Peter Turkson, cardinal ghanéen
Le premier est Ghanéen. Il a longtemps été archevêque de Cape Coast et est devenu en 2009 président du Conseil pontifical pour la justice et la paix, à Rome. Il passe pour avoir été proche de François. Comme lui, il est sensible aux injustices sociales, dénonce la pauvreté, les problèmes environnementaux.
Au Ghana, il a œuvré à pacifier la situation après les élections de 2008.
Il est le favori de Sœur Jacinta Tuoniba, religieuse de Tamale, dans le nord du Ghana. La nonne reconnaît "des similitudes entre la personnalité du pape et celle du cardinal Turkson. Les vertus d'humilité, de simplicité, de compassion et d'amour pour les pauvres et les nécessiteux."
Mais Peter Turkson est aussi critiqué pour son conservatisme, notamment vis-à-vis de l'homosexualité, qu'il ne veut pas criminaliser mais qu'il considère comme un péché.
Fridolin Ambongo Besungu de RDC
Le deuxième candidat africain vient de RDC, un pays qui compte environ 50 millions de catholiques, soit près d'un Congolais sur deux.
Le cardinal Fridolin Ambongo Besungu dirige le Symposium des Conférences épiscopales d'Afrique et Madagascar et est l'une des figures les plus emblématiques actuellement de l'Eglise catholique en Afrique. Il est aussi membre du C9, le conseil de cardinaux chargés de conseiller le pape sur la réforme de la Curie romaine.
Ses prises de position sont libérales concernant les femmes qu'il aimerait voir traitées de manière égale aux hommes au sein de l'Eglise, mais il a critiqué la décision du pape François de permettre la bénédiction de couples de même sexe.
A Kinshasa, Hugues Tamfumu aimerait voir le cardinal Ambongo succder au pape François.

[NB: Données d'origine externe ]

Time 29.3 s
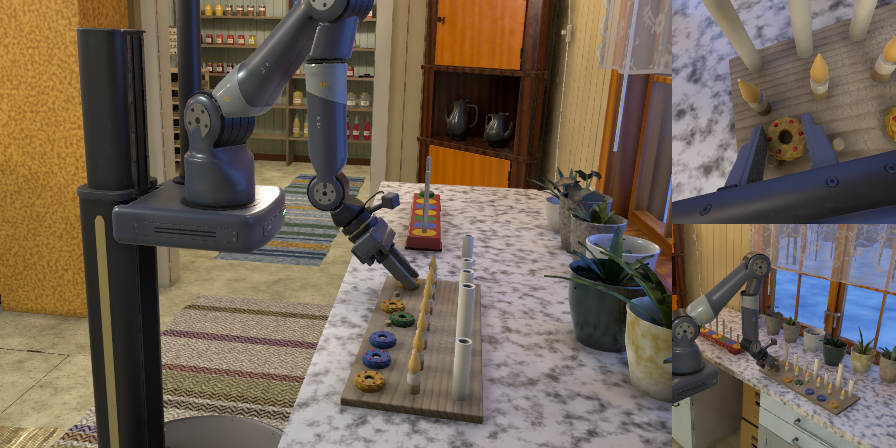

Selon lui, "ce sera une victoire pour les Africains, ce sera une victoire pour (...) tous les chrétiens catholiques, parce que ce sera une grande chose pour nous de montrer aussi que non, l'Afrique aussi est capable aussi de diriger."
Un pape noir ?
Au fil de l'histoire, l'Eglise catholique romaine a connu trois papes venus d'Afrique, tous des Berbères.

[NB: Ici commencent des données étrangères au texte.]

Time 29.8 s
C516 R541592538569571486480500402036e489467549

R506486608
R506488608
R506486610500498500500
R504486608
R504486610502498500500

L'archevêque de Lagos veut croire en la possibilité d'un pape africain venu d'Afrique subsaharienne, au XXIè siècle : "Naturellement, l'Afrique représente l'avenir de l'Église à bien des égards, en raison de son nombre, et la diversité qui y règne est certainement remarquable, déclare ainsi Alfred Adewale Martins. Personne ne peut l'ignorer. Et je suis sûr que l'action de l'Esprit Saint et les pensées des cardinaux qui vont procéder au vote, tout cela sera dans leur esprit. C'est pourquoi je dis que nous devons nous attendre à tout".

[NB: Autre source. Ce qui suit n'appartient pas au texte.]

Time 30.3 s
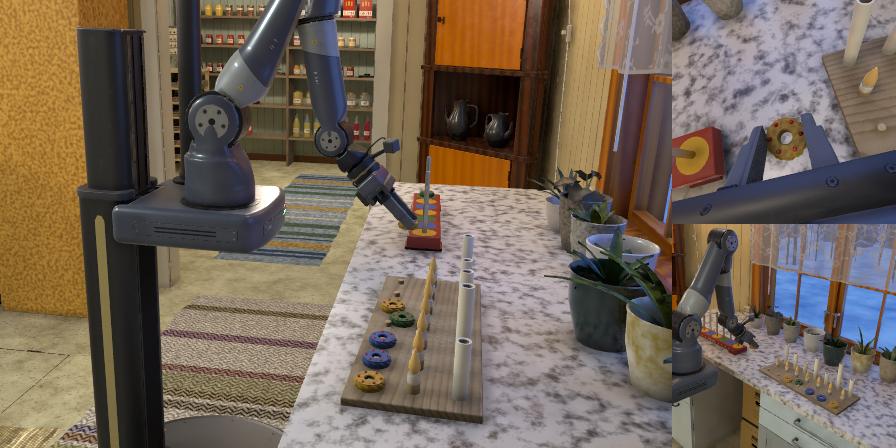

Le choix d'un pape africain aurait donc une forte portée symbolique.
Cela dit, Mgr. Donatien Nshole, secrétaire général et porte-parole de la Conférence épiscopale nationale du Congo (Cenco), a déclaré à la DW "Nous ne sommes pas en politique où on doit réfléchir en termes de quotas, de rotations, surtout pas par les races. Nous sommes dans l'Église universelle où tout le monde a sa place".
En coulisses, les experts restent toutefois sceptiques quant aux chances des cardinaux Turkson ou Ambongo d'être élus.
Notamment à cause du tabou qui persiste en Afrique, plus que sur d'autres continents, à traiter ouvertement des innombrables cas d'abus sexuels commis par des prêtres catholiques.